On ferme. Les sept églises protestantes de la wilaya (préfecture) de Bejaia, en Kabylie, sont sommées de fermer définitivement. « Le wali (préfet) nous a signifié depuis dimanche qu’il fallait fermer toutes les communautés protestantes sur le territoire de la wilaya sans aucune explication et sans préalable », a indiqué dans une déclaration à DNA Mustapha Krim, pasteur et président de l’Eglise protestante d’Algérie (EPA).
Dans un arrêté signé le 8 mai, le wali a notifié la « fermeture définitive » des 7 églises protestantes dans cette région de Kabylie. L’arrêté, ajoute M, Krim, joint par téléphone, s’appuie sur la loi 06-03 du 28 février 2006 encadrant l’exercice des religions autres que l’islam.
Dans une correspondance adressée dimanche 22 mai, le chef de la sureté de la wilaya de Bejaia informe ainsi le président de l’EPA de « la fermeture et d’une façon définitive sur l’ensemble du territoire national de toute bâtisse consacrée ou en voie de d’être consacrée à la pratique d’un culte non musulmane sans autorisation ».
« Selon cet arrêté, si on n’obéit pas aux consignes, les autorités menacent de faire agir la force publique », indique encore M. Krim.
Aucune date n’a été avancée par les autorités pour l’exécution de cette décision.L’église protestante d’Algérie, agréée en 1976, ne compte pas rester les bras croisés.
« Nous allons rencontrer, aujourd’hui (lundi 23 mai), le ministère des Affaires religieuses et voir ce qu’il faudrait faire. Nous avons une pile de dossiers. S’ils veulent aller en justice, nous sommes tranquilles. Nous avons observé, depuis des années, toutes les démarches nécessaires pour entrer dans la légalité comme il se doit », explique-t-il.
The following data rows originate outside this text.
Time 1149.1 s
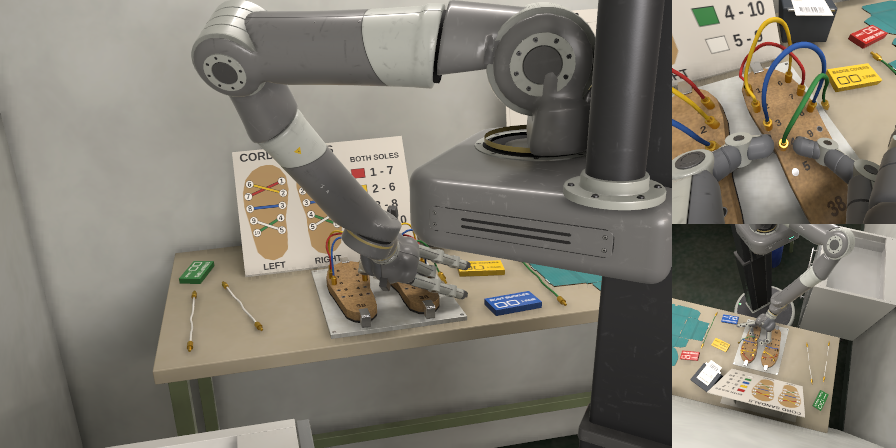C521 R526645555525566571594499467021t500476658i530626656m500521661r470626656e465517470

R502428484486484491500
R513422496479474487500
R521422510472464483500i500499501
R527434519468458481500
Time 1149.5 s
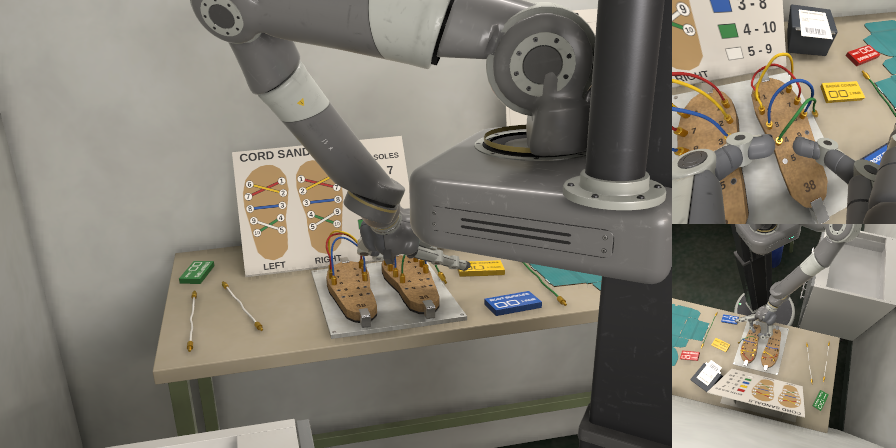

Le président de l’EPA ne manque pas par ailleurs de stigmatiser l’attitude hermétique du ministère de l’Intérieur. « Si le ministère des Affaires religieuses nous écoute depuis quelques temps, en revanche les portes du ministère de l’Intérieur sont fermées à double tour. Ils ne veulent rien entendre », souligne M. Krim.
Pour celui-ci, ce tour de vis cache mal les intentions « réelles » des autorités. « Apparemment, on veut nous faire disparaitre de la carte. On n’a pas le droit d’être chrétien et algérien. C’est ce qui les dérange le plus. Tant que ce sont des chrétiens étrangers, cela ne les dérange guère. Mais dès qu’il s’agit de chrétiens algériens, les autorités nous disent que notre pratique n’est pas conforme à la loi », s’indigne notre interlocuteur.
Depuis plusieurs années, procès, persécutions et discriminations se multiplient contre les chrétiens en Algérie où l’islam est religion d’Etat.
Ausssi, l’église protestante d’Algérie accuse régulièrement les autorités de persécuter les chrétiens protestants et de bafouer la liberté de conscience et de culte garantie par la constitution algérienne. Des églises ont été fermées par les autorités locales, notamment en Kabylie, alors que certaines ont été attaquées par des individus.
Officiellement, l’ordonnance de février 2006 visait à garantir « la tolérance et le respect entre les différentes religions ».
Dans les faits, cette loi stipule que le lieu de culte et son servant doivent être agréés par le ministère des affaires Religieuses. Le texte prévoit également une peine de 5 ans de prison et une amende de 1 million de dinars (10 000 euros), contre toute personne qui « incite ou utilise des moyens de séduction tendant à convertir un musulman à une autre religion ».
Toutefois, son application jugée trop zélée conduit à la fermeture de dizaine d’églises protestantes, mais aussi de quelques mosquées.
L’Algérie compte environ 10 000 chrétiens sur une population de 36 millions d’habitants. Bien qu’il est présent en Algérie depuis plusieurs décennies, le protestantisme évangélique a été médiatisé au cours des cinq dernières années.